Calculating ROC curve areas: problems with using predicted values from logit

Joe Canner

Join Date: Mar 2014

Posts: 580
#1

Calculating ROC curve areas: problems with using predicted values from logit

28 Jan 2015, 13:34

As outlined in a Stata Journal article from 2002 by Mario Cleves, one can compute ROC curve areas using lroc or roctab, as follows:

Code:

logit refvar classvars lroc predict p roctab refvar p

Of course, this is the only way to proceed if you have multiple classification variables. If you have a single classification variable, you can use roctab alone and get the same answer:

Code:

roctab refvar classvar

However, in cases where the predication model is not that good (e.g., with a negative regression coefficient), the two methods give different answers. The reason for this seems to be that roctab is expecting a classification variable for which increasing values indicate increased risk of the outcome of interest. However a negative regression coefficient will yield predicted values where increasing values indicate decreased risk, which results in a different answer.

My questions are these:
Can anyone confirm that using logit (or probit) before roctab can give different results than using roctab alone?

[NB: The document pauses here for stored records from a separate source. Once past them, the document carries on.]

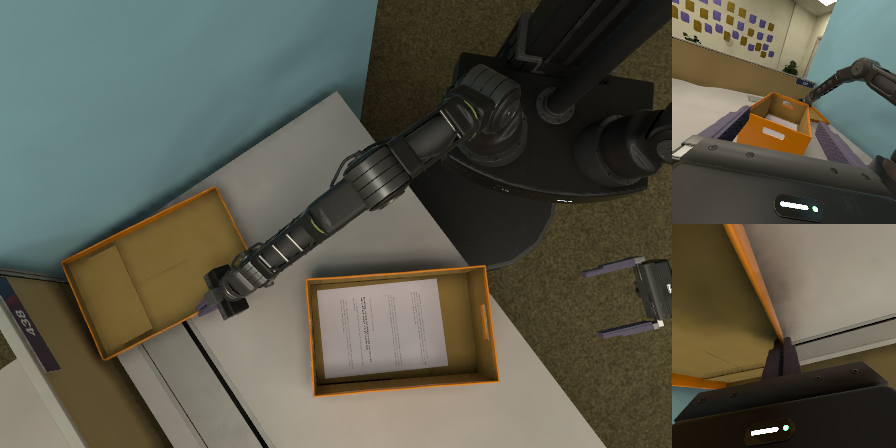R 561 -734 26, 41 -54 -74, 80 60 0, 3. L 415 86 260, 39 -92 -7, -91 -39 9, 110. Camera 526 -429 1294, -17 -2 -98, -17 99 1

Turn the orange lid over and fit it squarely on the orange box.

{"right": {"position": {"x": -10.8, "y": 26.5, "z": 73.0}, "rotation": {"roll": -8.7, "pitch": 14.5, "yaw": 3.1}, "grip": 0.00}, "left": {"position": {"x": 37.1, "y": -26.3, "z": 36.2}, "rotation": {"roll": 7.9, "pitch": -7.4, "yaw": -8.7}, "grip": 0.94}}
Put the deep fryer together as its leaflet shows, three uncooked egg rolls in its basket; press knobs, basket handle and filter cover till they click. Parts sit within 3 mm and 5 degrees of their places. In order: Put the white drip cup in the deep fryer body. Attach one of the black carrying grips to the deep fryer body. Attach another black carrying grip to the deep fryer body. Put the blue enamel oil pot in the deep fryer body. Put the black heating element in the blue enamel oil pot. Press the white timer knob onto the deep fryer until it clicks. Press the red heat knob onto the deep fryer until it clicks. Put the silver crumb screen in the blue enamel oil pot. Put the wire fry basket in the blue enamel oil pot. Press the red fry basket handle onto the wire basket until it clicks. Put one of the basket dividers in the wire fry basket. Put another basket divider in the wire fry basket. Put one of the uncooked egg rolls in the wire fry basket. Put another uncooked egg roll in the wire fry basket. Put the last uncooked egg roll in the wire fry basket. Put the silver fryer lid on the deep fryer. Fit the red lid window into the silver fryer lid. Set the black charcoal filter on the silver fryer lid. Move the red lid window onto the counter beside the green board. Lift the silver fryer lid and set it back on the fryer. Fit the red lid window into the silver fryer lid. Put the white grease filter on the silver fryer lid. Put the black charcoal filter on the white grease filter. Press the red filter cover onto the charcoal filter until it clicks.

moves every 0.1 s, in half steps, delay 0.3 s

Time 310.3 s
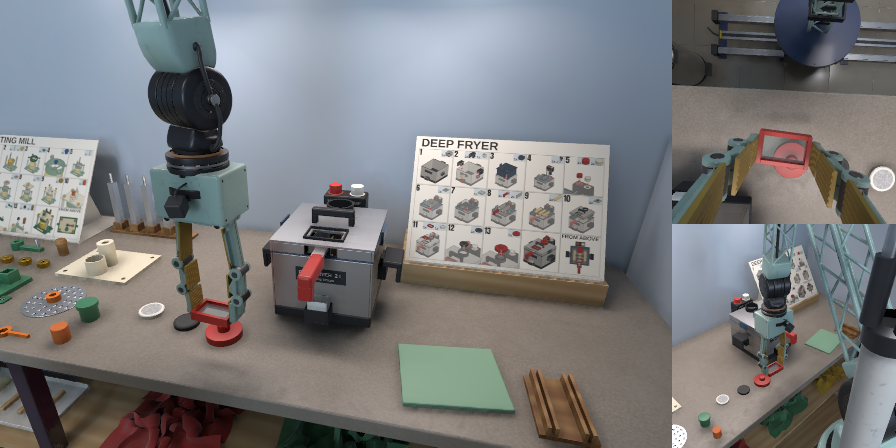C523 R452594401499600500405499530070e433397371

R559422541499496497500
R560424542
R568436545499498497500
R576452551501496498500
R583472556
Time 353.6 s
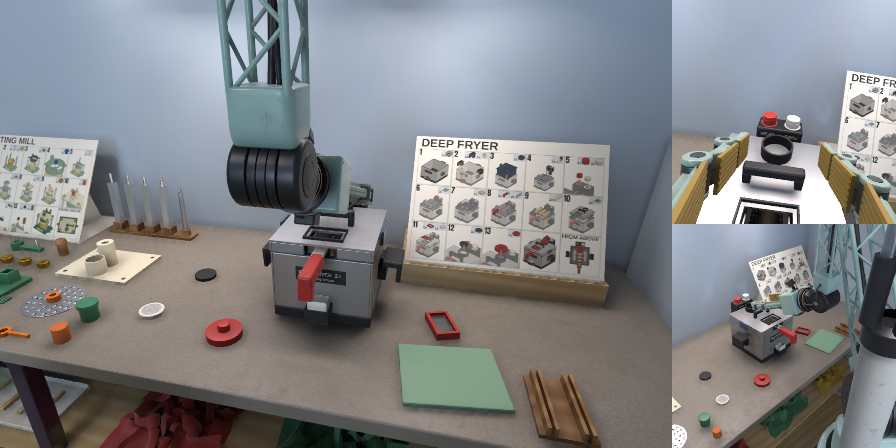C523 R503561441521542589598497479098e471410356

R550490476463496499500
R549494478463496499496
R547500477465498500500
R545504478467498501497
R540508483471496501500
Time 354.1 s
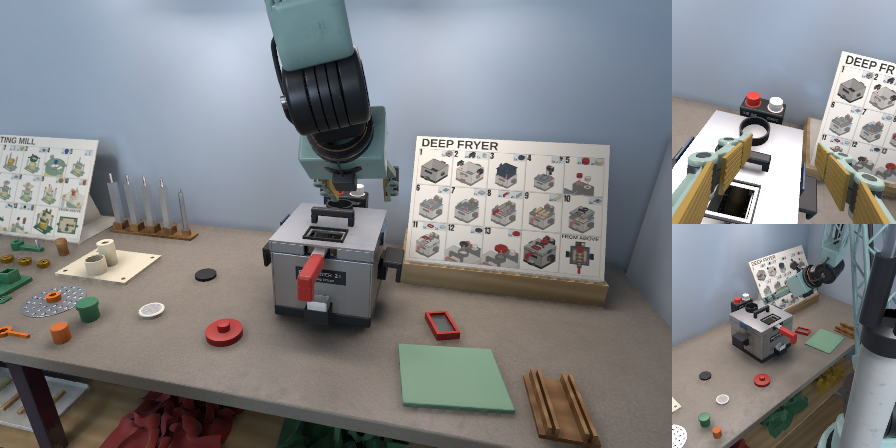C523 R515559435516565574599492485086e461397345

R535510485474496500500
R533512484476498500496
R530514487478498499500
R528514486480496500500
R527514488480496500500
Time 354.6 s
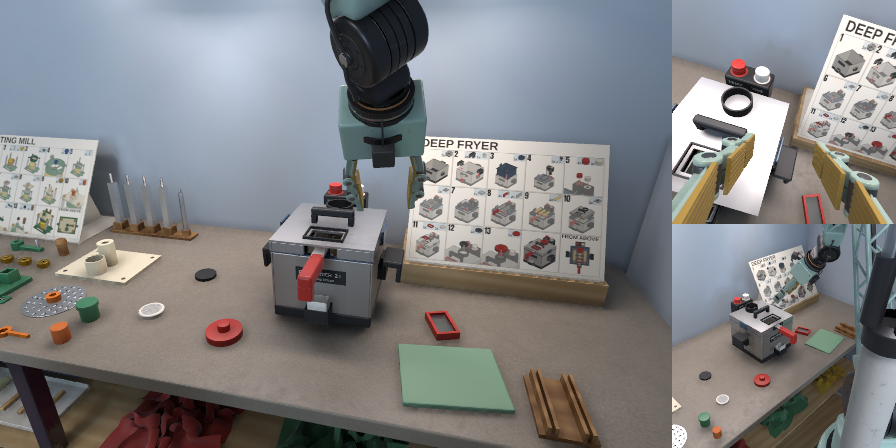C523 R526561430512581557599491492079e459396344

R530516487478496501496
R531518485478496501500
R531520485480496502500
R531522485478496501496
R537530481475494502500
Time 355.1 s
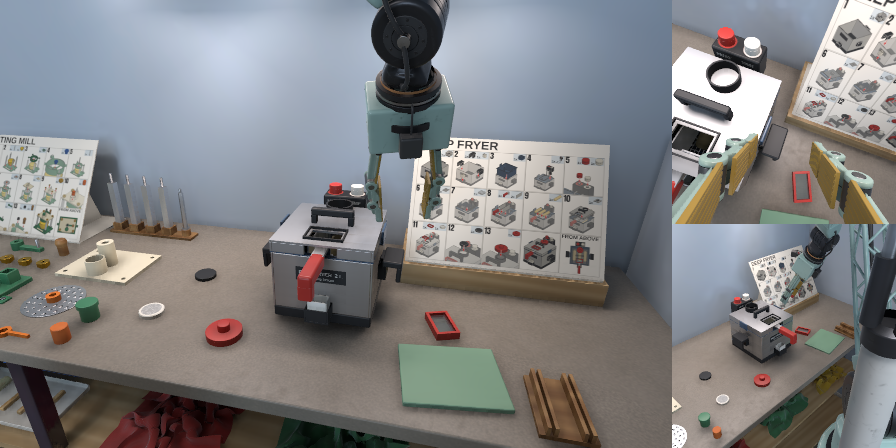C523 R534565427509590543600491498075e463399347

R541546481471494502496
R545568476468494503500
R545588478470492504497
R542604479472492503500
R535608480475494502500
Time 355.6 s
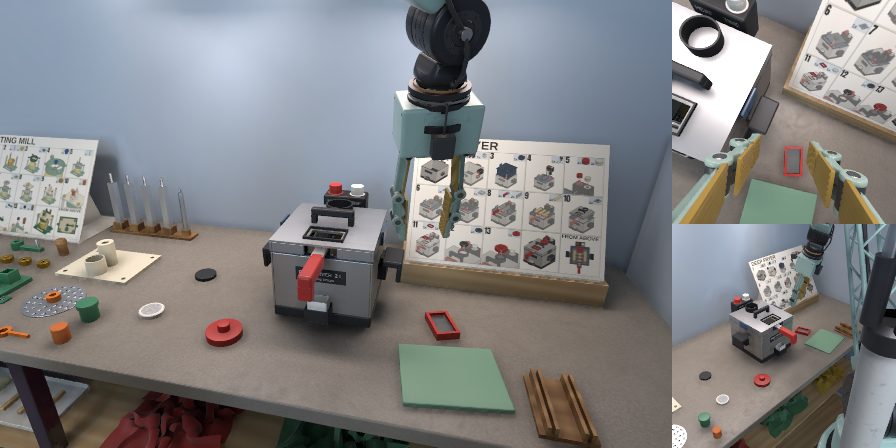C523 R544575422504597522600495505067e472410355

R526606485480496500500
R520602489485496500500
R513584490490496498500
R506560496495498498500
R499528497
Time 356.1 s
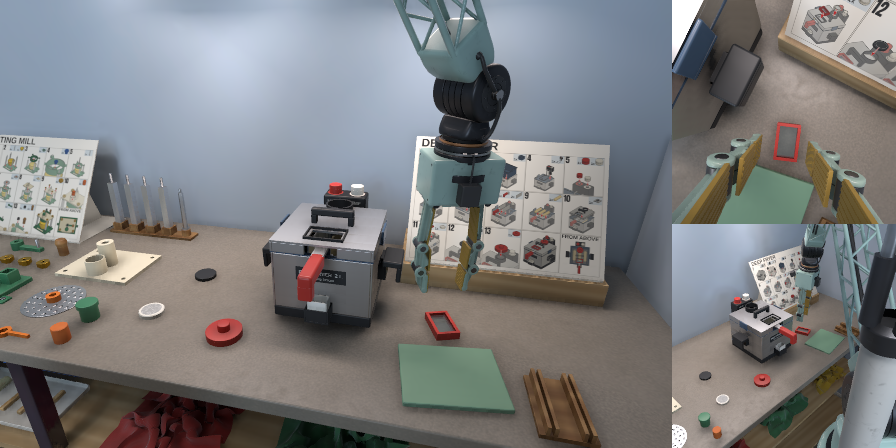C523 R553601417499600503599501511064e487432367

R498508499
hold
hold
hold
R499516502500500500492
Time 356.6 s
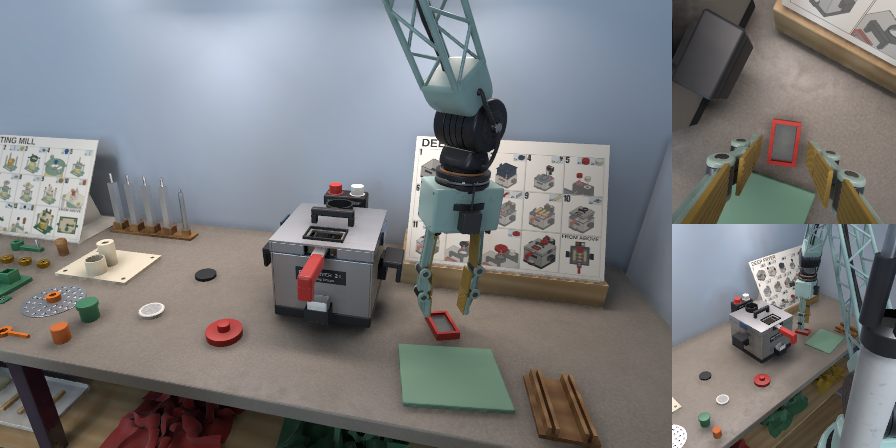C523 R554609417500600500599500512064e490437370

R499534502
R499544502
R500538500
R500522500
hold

Is this documented anywhere?

If it is not documented, should it be? Or is it something that I should have known about ahead of time?
Tags: None

Joseph Coveney

Join Date: Apr 2014
Posts: 4410

28 Jan 2015, 19:04

I have run across the phenomenon where lroc after a logistic regression model using the classification variable gives a different result from roctab on the original classification variable, and it's for the reason that you mention, which is documented in the entry for roctab of the user's manual. But I don't recall ever getting different results using roctab on the predictions. Also, any discrepancy always went away when I reversed the sign of the original classification variable before using roctab.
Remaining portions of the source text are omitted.